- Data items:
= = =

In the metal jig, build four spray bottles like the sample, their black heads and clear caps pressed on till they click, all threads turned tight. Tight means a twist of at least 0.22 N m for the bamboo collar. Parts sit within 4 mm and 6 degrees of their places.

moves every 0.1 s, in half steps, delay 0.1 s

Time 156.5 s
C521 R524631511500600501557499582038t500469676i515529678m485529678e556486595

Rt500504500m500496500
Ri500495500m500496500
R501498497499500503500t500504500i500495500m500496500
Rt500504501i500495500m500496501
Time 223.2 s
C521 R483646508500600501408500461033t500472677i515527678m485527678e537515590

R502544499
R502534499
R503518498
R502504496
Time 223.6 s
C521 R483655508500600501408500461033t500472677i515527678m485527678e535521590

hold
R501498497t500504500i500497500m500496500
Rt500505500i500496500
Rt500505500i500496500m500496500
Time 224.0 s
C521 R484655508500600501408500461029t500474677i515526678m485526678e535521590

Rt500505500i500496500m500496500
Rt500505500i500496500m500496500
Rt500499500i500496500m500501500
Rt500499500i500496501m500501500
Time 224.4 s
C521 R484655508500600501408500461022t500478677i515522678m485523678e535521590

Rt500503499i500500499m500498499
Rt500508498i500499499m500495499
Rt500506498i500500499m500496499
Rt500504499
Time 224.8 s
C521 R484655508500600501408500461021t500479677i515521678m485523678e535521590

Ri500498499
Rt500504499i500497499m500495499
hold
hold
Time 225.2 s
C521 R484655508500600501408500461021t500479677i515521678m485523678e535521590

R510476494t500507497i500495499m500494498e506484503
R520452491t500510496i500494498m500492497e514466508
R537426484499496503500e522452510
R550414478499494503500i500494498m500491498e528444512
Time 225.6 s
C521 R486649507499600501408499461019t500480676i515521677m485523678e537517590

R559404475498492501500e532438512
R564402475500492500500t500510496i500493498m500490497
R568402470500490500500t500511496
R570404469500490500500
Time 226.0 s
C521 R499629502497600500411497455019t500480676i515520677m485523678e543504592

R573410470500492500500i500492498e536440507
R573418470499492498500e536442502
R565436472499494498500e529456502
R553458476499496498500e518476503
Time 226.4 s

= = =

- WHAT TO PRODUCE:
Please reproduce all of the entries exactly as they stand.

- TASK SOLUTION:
In the metal jig, build four spray bottles like the sample, their black heads and clear caps pressed on till they click, all threads turned tight. Tight means a twist of at least 0.22 N m for the bamboo collar. Parts sit within 4 mm and 6 degrees of their places.

moves every 0.1 s, in half steps, delay 0.1 s

Time 156.5 s
C521 R524631511500600501557499582038t500469676i515529678m485529678e556486595

Rt500504500m500496500
Ri500495500m500496500
R501498497499500503500t500504500i500495500m500496500
Rt500504501i500495500m500496501
Time 223.2 s
C521 R483646508500600501408500461033t500472677i515527678m485527678e537515590

R502544499
R502534499
R503518498
R502504496
Time 223.6 s
C521 R483655508500600501408500461033t500472677i515527678m485527678e535521590

hold
R501498497t500504500i500497500m500496500
Rt500505500i500496500
Rt500505500i500496500m500496500
Time 224.0 s
C521 R484655508500600501408500461029t500474677i515526678m485526678e535521590

Rt500505500i500496500m500496500
Rt500505500i500496500m500496500
Rt500499500i500496500m500501500
Rt500499500i500496501m500501500
Time 224.4 s
C521 R484655508500600501408500461022t500478677i515522678m485523678e535521590

Rt500503499i500500499m500498499
Rt500508498i500499499m500495499
Rt500506498i500500499m500496499
Rt500504499
Time 224.8 s
C521 R484655508500600501408500461021t500479677i515521678m485523678e535521590

Ri500498499
Rt500504499i500497499m500495499
hold
hold
Time 225.2 s
C521 R484655508500600501408500461021t500479677i515521678m485523678e535521590

R510476494t500507497i500495499m500494498e506484503
R520452491t500510496i500494498m500492497e514466508
R537426484499496503500e522452510
R550414478499494503500i500494498m500491498e528444512
Time 225.6 s
C521 R486649507499600501408499461019t500480676i515521677m485523678e537517590

R559404475498492501500e532438512
R564402475500492500500t500510496i500493498m500490497
R568402470500490500500t500511496
R570404469500490500500
Time 226.0 s
C521 R499629502497600500411497455019t500480676i515520677m485523678e543504592

R573410470500492500500i500492498e536440507
R573418470499492498500e536442502
R565436472499494498500e529456502
R553458476499496498500e518476503
Time 226.4 s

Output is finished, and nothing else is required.